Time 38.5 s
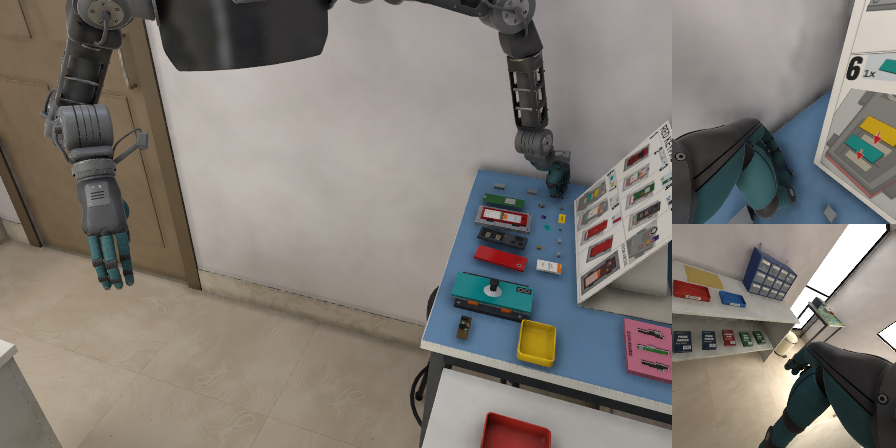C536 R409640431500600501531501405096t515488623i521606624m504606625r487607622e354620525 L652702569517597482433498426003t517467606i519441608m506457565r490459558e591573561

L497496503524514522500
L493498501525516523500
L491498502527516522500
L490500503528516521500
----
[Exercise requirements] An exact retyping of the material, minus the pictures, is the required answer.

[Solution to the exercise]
Time 38.5 s
C536 R409640431500600501531501405096t515488623i521606624m504606625r487607622e354620525 L652702569517597482433498426003t517467606i519441608m506457565r490459558e591573561

L497496503524514522500
L493498501525516523500
L491498502527516522500
L490500503528516521500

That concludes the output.